Clare put down her pen. She tugged on a strand of hair, shivered in the spring breeze. She drew her sweater from the back of her chair and pulled it over her shoulders. Across from her, the TV was droning. She watched the screen without seeing for a moment, the feeling of spring pushing at her shoulders, the state of her thoughts pushing back against it. The release that the fresh air had brought her just a few moments earlier had mutated into something more melancholy, a bittersweet sense of futility.

Then, she saw the face on the screen.

“My God,” she said.

She rose from behind the desk and moved towards the television.

His face occupied a blue-background box in the corner. Clare squinted, stepped closer, then back from the screen, trying to shift the lines of the man’s image. Could she be seeing someone else? A relative? A stranger who happened to look so very similar?

But no matter where she positioned herself, nothing changed: the pocked skin, the heavy build, the half-closed smaller left eye.

She reached for the remote and raised the volume. A tanned but grim-faced newscaster was talking, his brown eyes level.

The suspect has been identified, the newscaster announced, as a signatory member of a reactionary nationalist group that has already been implicated in a number of assassinations in its own country. This particular foot soldier has never been convicted of any crime beyond a petty offense as a youth, unrelated, for which he spent three months in prison. He is believed, however, by the authorities to have been circulating in France for some time now and has been photo-identified by an eyewitness of this morning’s murder. The police were actively searching for him.
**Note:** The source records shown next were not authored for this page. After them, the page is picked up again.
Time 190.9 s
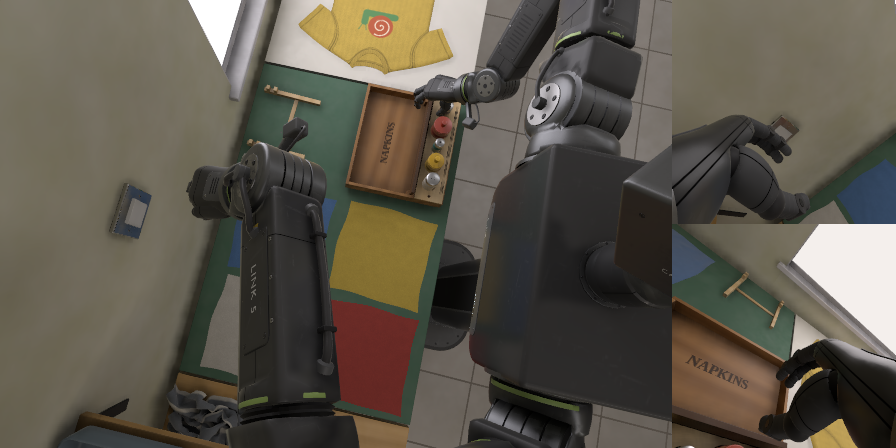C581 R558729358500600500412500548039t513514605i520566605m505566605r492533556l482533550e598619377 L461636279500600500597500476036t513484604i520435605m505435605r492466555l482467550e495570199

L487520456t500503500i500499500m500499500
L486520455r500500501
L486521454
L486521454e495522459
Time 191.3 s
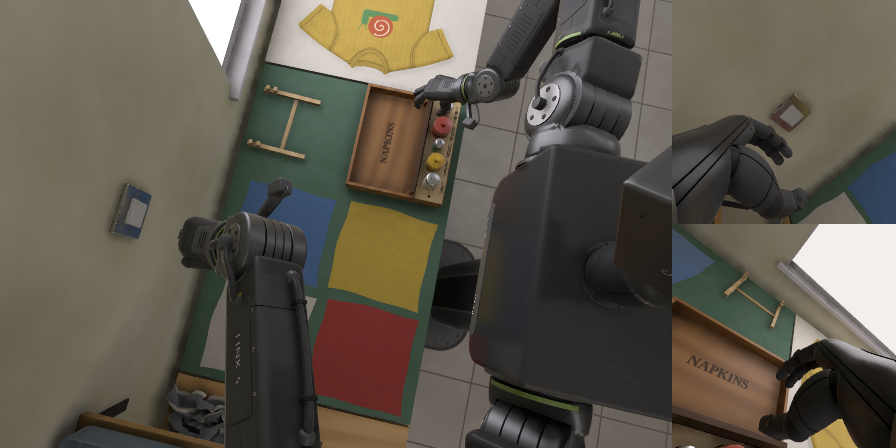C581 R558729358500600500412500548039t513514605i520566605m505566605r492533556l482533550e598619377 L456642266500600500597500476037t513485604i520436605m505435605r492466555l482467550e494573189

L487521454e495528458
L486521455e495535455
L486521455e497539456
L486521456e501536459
Clare clasped the collar of her sweater. In the photo they were showing, he was even wearing a cheap leather jacket.

A French parliamentarian, shot this morning at Versailles, Edward had said, then added, lowering his voice, dead upon arrival. She’d felt something like relief, washed with shame for her callousness: no one they knew; nothing to do with their children; unrelated to London, or either of their home countries. They would still use all that asparagus, rolled up in paper towel in the kitchen. Edward would still get his chance to prove himself to the permanent under-secretary. She would remain in the predicament she’d by then accepted as her lot.

“How awful,” she’d said, even as she pushed the murder a safe distance away from her own existence.

The newscaster was now riffling through a pile of papers. A communiqué, he explained in clipped French, lifting a sheet so stiff that the paper crackled, has been received by the French government from this same pro-Nationalist guerilla organization, condemning discussion of a law criminalizing the denial of Armenian genocide in Turkey in the early twentieth century and taking responsibility for the events of this morning, at 10:30 a.m. in Versailles, outside the French capital.

Clare twisted a lock of hair around her finger. His face had been shiny with perspiration. A problem with his kidneys, he’d said. He didn’t like to see European doctors, but he was here visiting a cousin. “I have go see doctor. Two weeks I no…I piss blood.” So much intimate information. “My wife, very good cooker. She makes a yogurt, mmm.” He’d smacked his lips. “Very very good. Very good for body, too. You live long life. You like eat lamb?” He’d spat out a laugh like a snort. “French lady, they want look more like stick we make kebab than kebab. No meat. You come my home,” he said, flinging his arms wide open, and she’d looked around them to make sure no one was nearby on the sidewalk, listening. “My wife feed you.”

“I have three son, one girl. You have child?” he’d asked.

“Oh, yes, children are very important,” she’d answered. “Do your children like yogurt?”